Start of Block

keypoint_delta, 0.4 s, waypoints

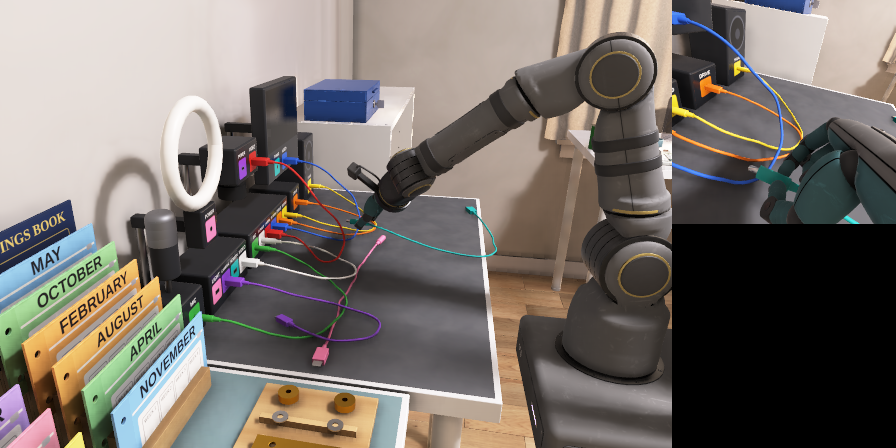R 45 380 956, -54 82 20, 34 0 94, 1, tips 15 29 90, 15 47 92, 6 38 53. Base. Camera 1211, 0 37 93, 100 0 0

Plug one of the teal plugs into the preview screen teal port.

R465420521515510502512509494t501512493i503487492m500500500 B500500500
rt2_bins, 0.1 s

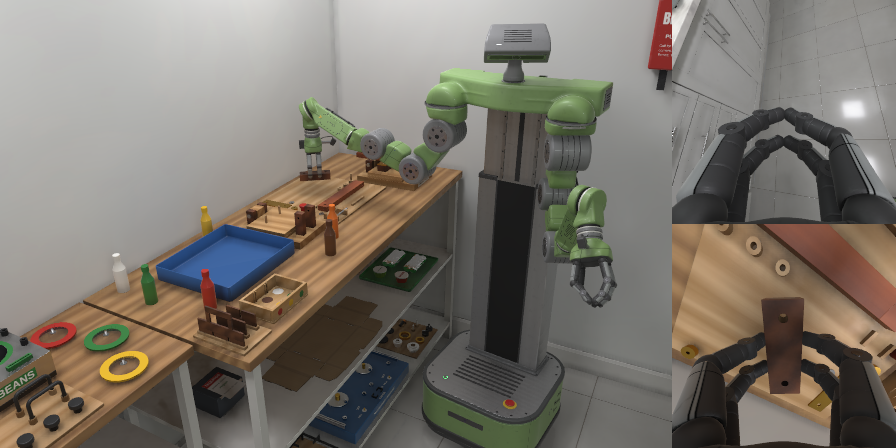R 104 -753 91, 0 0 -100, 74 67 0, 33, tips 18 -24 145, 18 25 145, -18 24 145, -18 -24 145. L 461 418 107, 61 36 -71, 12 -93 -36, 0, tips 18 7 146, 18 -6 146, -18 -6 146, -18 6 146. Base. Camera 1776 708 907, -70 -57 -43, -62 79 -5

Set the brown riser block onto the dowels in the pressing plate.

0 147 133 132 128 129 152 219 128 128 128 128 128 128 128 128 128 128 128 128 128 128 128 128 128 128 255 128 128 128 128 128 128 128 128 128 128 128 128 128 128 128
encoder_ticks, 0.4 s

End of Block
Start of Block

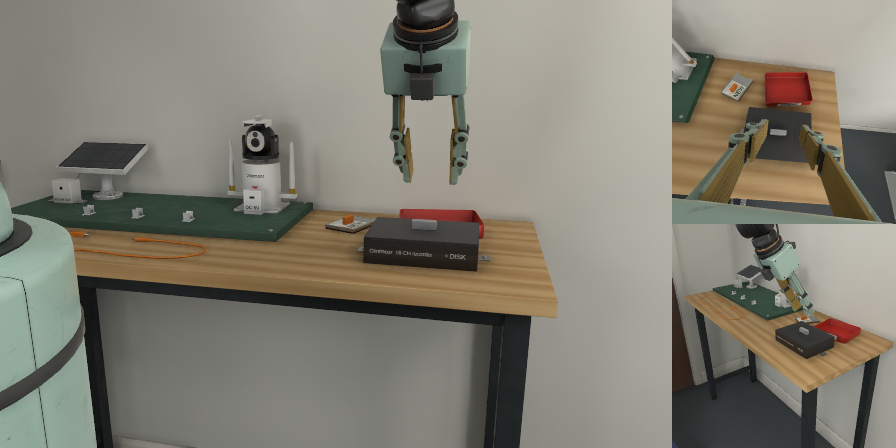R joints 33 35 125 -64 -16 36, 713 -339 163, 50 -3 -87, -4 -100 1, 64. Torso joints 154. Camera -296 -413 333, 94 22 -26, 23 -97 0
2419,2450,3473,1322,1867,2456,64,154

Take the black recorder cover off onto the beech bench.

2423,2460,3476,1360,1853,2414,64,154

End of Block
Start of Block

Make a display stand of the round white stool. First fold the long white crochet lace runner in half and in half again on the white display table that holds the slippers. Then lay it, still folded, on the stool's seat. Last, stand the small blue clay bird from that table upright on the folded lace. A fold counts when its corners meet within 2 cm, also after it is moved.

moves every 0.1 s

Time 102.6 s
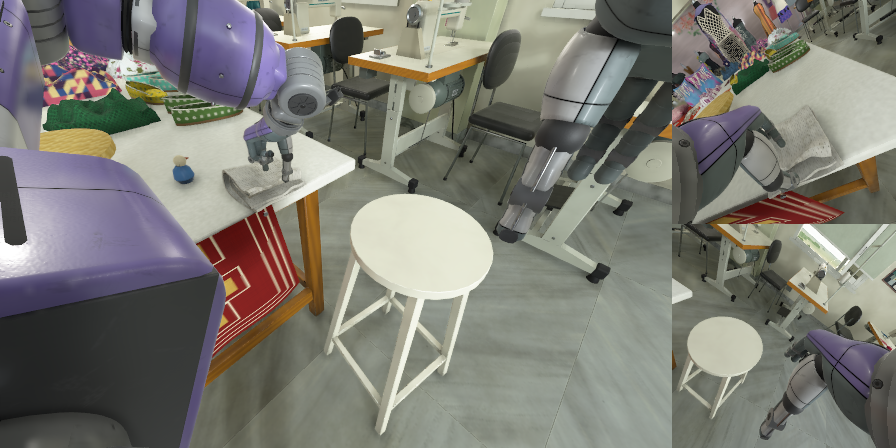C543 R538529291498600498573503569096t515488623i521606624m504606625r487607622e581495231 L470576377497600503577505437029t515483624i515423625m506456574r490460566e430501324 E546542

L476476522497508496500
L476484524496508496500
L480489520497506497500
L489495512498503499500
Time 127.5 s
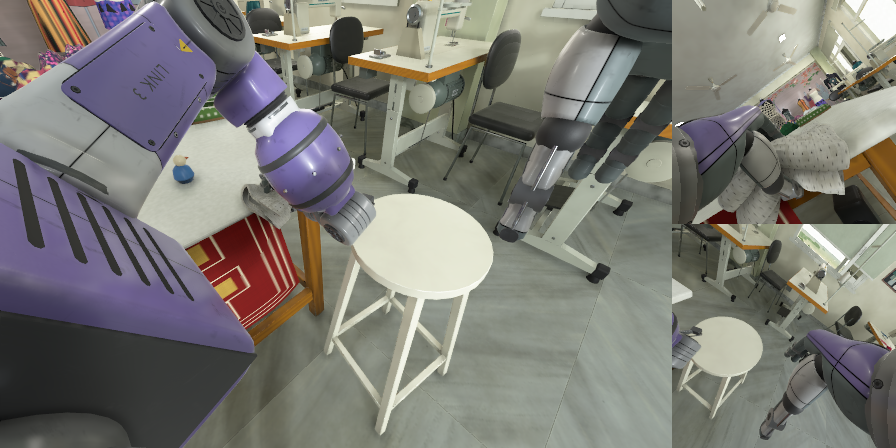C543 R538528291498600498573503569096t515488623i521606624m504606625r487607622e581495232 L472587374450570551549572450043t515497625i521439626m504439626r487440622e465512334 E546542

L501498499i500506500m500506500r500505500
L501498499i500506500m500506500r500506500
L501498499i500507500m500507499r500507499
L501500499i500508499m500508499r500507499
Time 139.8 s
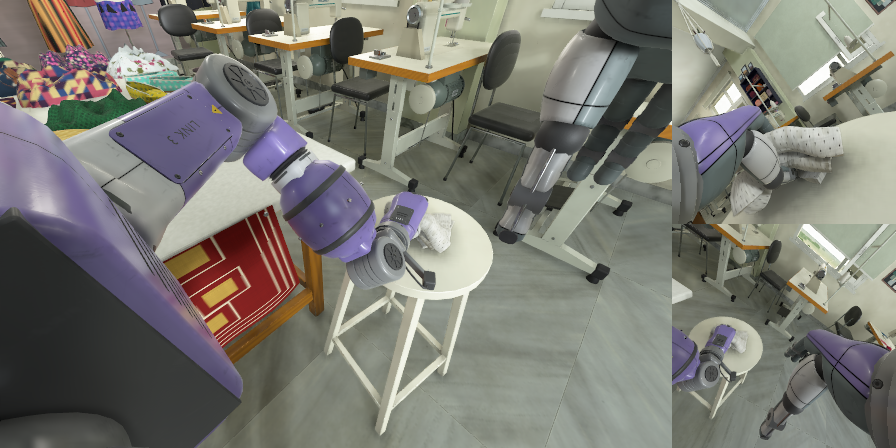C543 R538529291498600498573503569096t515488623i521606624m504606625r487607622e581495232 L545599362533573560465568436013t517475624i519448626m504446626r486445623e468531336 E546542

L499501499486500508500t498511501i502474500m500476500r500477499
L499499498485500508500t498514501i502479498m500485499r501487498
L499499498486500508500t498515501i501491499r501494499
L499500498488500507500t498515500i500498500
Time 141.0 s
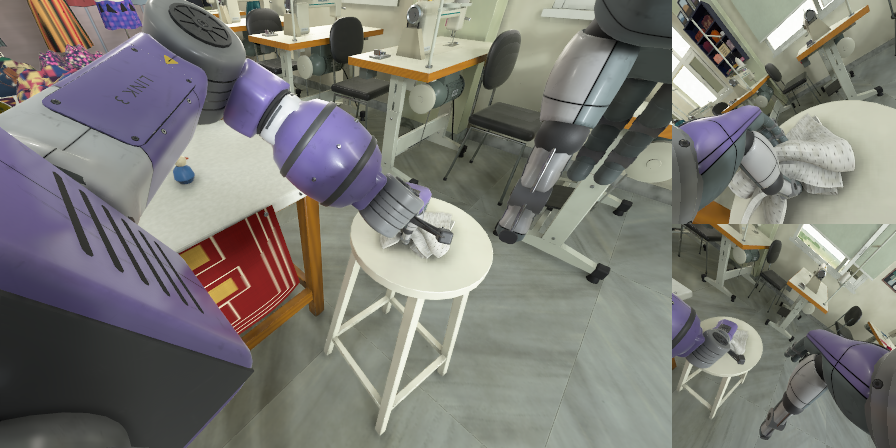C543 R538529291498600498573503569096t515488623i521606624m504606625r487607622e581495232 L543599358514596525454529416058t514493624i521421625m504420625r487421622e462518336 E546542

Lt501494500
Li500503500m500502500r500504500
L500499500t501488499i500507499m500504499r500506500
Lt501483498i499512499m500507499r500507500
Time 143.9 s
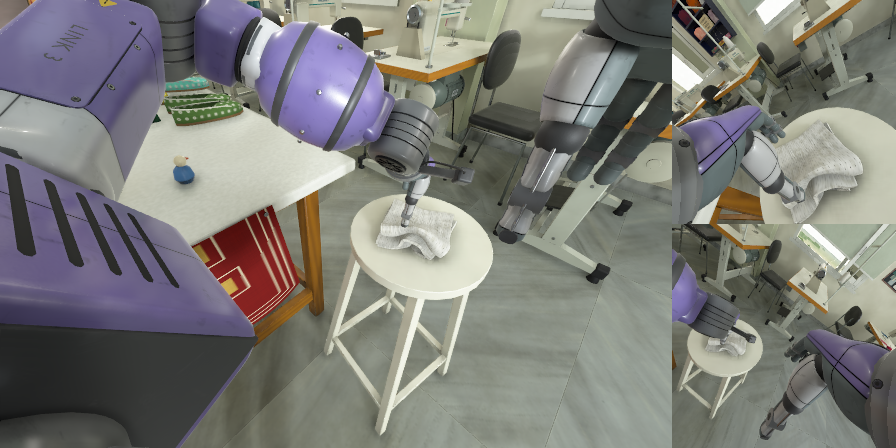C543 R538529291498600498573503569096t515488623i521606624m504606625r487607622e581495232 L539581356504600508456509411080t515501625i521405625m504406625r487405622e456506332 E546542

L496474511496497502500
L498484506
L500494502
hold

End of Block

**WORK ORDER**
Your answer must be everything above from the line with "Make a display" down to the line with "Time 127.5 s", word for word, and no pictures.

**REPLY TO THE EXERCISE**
Make a display stand of the round white stool. First fold the long white crochet lace runner in half and in half again on the white display table that holds the slippers. Then lay it, still folded, on the stool's seat. Last, stand the small blue clay bird from that table upright on the folded lace. A fold counts when its corners meet within 2 cm, also after it is moved.

moves every 0.1 s

Time 102.6 s
C543 R538529291498600498573503569096t515488623i521606624m504606625r487607622e581495231 L470576377497600503577505437029t515483624i515423625m506456574r490460566e430501324 E546542

L476476522497508496500
L476484524496508496500
L480489520497506497500
L489495512498503499500
Time 127.5 s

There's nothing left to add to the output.